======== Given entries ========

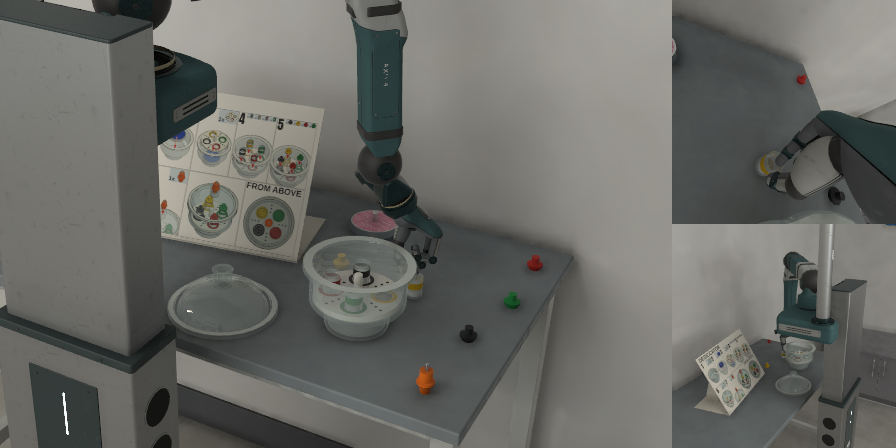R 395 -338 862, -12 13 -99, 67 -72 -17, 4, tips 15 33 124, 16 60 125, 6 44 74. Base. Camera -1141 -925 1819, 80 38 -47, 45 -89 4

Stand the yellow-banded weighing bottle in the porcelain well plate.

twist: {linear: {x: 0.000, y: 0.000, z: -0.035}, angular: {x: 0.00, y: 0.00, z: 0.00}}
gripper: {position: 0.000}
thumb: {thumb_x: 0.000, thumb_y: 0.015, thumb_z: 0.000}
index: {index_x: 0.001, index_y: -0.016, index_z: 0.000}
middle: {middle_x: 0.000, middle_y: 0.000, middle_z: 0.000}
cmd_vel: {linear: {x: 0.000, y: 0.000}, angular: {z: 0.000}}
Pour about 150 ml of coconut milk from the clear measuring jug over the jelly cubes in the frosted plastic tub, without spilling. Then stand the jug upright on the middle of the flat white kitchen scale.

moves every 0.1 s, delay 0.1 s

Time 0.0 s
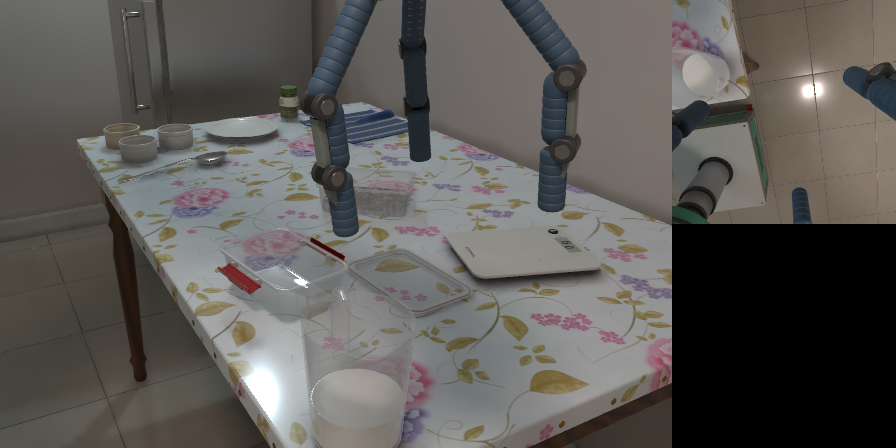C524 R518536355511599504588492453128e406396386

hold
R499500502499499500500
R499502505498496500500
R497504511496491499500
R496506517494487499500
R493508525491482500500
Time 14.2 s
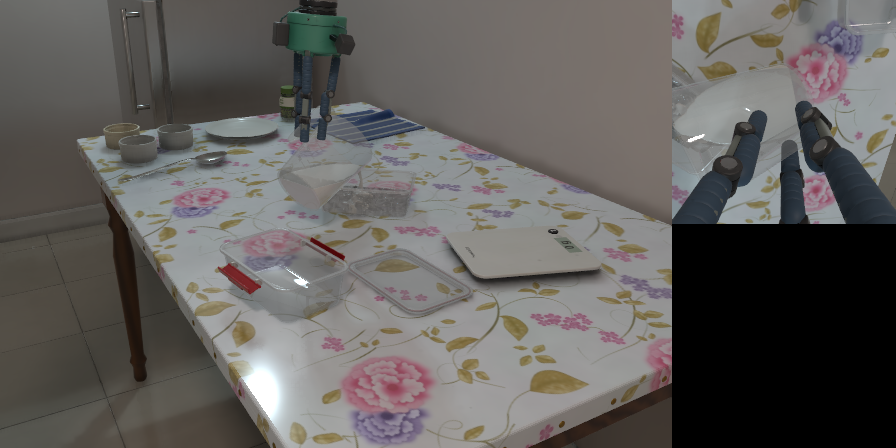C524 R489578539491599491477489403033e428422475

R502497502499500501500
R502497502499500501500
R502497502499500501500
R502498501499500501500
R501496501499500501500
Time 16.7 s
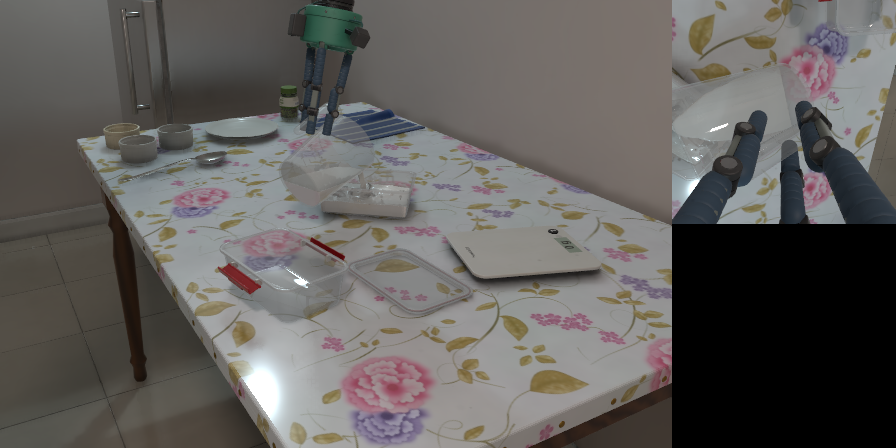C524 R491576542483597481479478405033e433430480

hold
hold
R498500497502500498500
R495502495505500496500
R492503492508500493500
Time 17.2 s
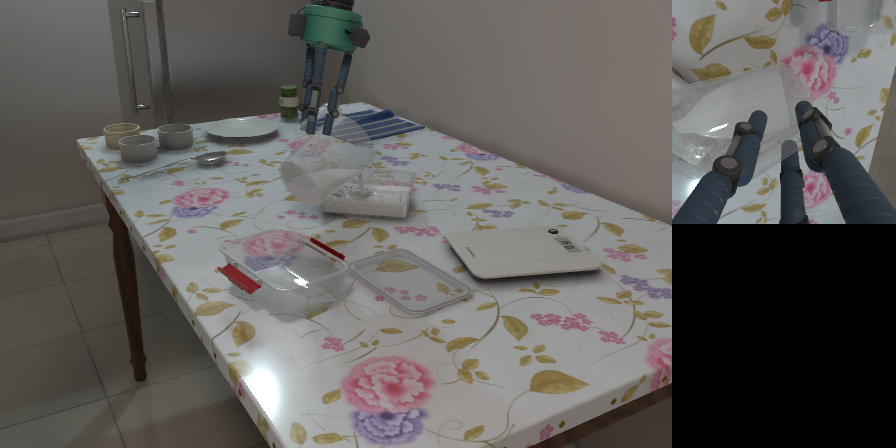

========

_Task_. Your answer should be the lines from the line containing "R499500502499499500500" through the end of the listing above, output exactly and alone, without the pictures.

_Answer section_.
R499500502499499500500
R499502505498496500500
R497504511496491499500
R496506517494487499500
R493508525491482500500
Time 14.2 s
C524 R489578539491599491477489403033e428422475

R502497502499500501500
R502497502499500501500
R502497502499500501500
R502498501499500501500
R501496501499500501500
Time 16.7 s
C524 R491576542483597481479478405033e433430480

hold
hold
R498500497502500498500
R495502495505500496500
R492503492508500493500
Time 17.2 s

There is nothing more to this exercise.